Investing the effort to 1) recognize, without programmer intervention, that some random website has an API and then 2) automatically, without further programmer intervention, retrieve the website data from that API and make intelligent use of it, is just not worth it to them when retrieving the HTML just works every time.
edit: corrected inverted ratio
> The reality is that the ratio of "total websites" to "websites with an API" is likely on the order of 1M:1 (a guess).
This is entirely wrong. Aside from the vast number of WordPress sites, the other APIs the article mentions are things like ActivityPub, oEmbed, and sitemaps. Add on things like Atom, RSS, JSON Feed, etc. and the majority of sites have some kind of alternative to HTML that is easier for crawlers to deal with. It’s nothing like 1M:1.
> Investing the effort to 1) recognize, without programmer intervention, that some random website has an API and then 2) automatically, without further programmer intervention, retrieve the website data from that API and make intelligent use of it, is just not worth it to them when retrieving the HTML just works every time.
You are treating this like it’s some kind of open-ended exercise where you have to write code to figure out APIs on the fly. This is not the case. This is just “Hey, is there a <link rel=https://api.w.org/> in the page? Pull from the WordPress API instead”. That gets you better quality content, more efficiently, for >40% of all sites just by implementing one API.
Hrm…
>> Like most WordPress blogs, my site has an API.
I think WordPress is big enough to warrant the effort. The fact that AI companies are destroying the web isn't news. But they could certainly do it a with a little less jackass. I support this take.

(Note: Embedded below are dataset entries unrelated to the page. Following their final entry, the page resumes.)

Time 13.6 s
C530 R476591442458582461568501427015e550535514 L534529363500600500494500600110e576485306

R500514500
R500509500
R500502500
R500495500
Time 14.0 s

For example, Reddit encouraged those tools to use the API, then once it gained traction, they began charging exorbitant fees effectively blocking every blocking such tools.

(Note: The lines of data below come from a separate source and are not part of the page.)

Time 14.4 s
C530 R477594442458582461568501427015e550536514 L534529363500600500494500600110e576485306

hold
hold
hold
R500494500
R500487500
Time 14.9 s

You know how you sometimes have to call a big company's customer support and try to convince some rep in India to press the right buttons on their screen to fix your issue, because they have a special UI you don't get to use? Imagine that, but it's an AI, and everything works that way.
"be conservative in what you send, be liberal in what you accept"

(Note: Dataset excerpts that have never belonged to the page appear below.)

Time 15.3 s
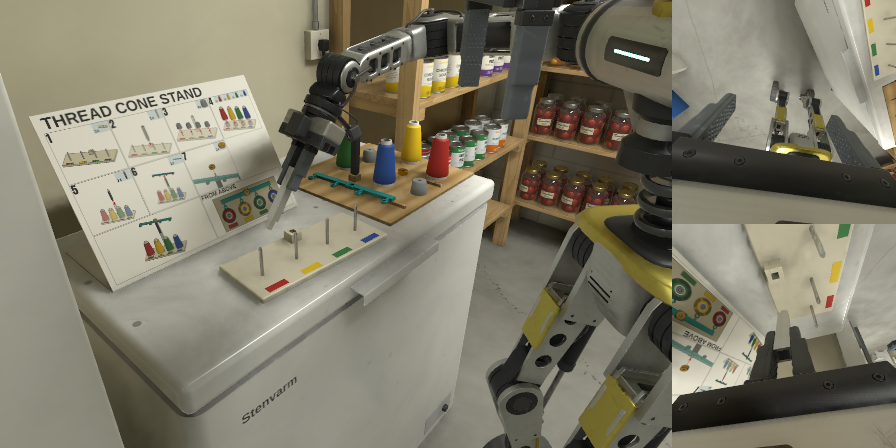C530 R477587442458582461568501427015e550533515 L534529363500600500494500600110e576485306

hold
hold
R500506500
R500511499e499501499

https://en.wikipedia.org/wiki/Robustness_principleThe more effective way to think about it is that "the ambiguity" silently gets blended into the data. It might disappear from superficial inspection, but it's not gone.
The LLM is essentially just doing educated guesswork without leaving a consistent or thorough audit trail. This is a fairly novel capability and there are times where this can be sufficient, so I don't mean to understate it.
But it's a different thing than making ambiguity "disappear" when it comes to systems that actually need true accuracy, specificity, and non-ambiguity.
Where it matters, there's no substitute for "very explicit structured data" and never really can be.
please do not write code. ever. Thinking like this is why people now think that 16GB RAM is to little and 4 cores is the minimum.
API -> ~200,000 cycles to get data, RAM O(size of data), precise result
HTML -> LLM -> ~30,000,000,000 cycles to get data, RAM O(size of LLM weights), results partially random and unpredictable
What do you think the E in perl stands for?
Multiply that by every site, and that approach does not scale. Parsing HTML scales.
In contrast, I can always trust that whatever is returned to be consumed by the browser is in the format that is consumable by a browser, because if it isn't the site isn't a website. Html is pretty much the only format guaranteed to be working.
using an llm to parse html -> please do not
You're absolutely welcome on your own free time to waste it on whatever feels right
> using an llm to parse html -> please do not
have you used any of these tools with a beginner's mindset in like, five years?
EDIT: I hemmed and hawed about responding to your attitude directly, but do you talk to people anywhere but here? Is this the attitude you would bring to normal people in your life?
Dick Van Dyke is 100 years old today. Do you think the embittered and embarrassing way you talk to strangers on the internet is positioning your health to enable you to live that long, or do you think the positive energy he brings to life has an effect? Will you readily die to support your animosity?
> Like most WordPress blogs, my site has an API.
WordPress, for all its faults, powers a fair number of websites. The schema is identical across all of them.
The API may be equivalent, but it is still conceptually secondary. If it went stale, readers would still see the site, and it makes sense for a scraper to follow what readers can see (or alternately to consume both, and mine both).
The author might be right to be annoyed with the scrapers for many other reasons, but I don't think this is one of them.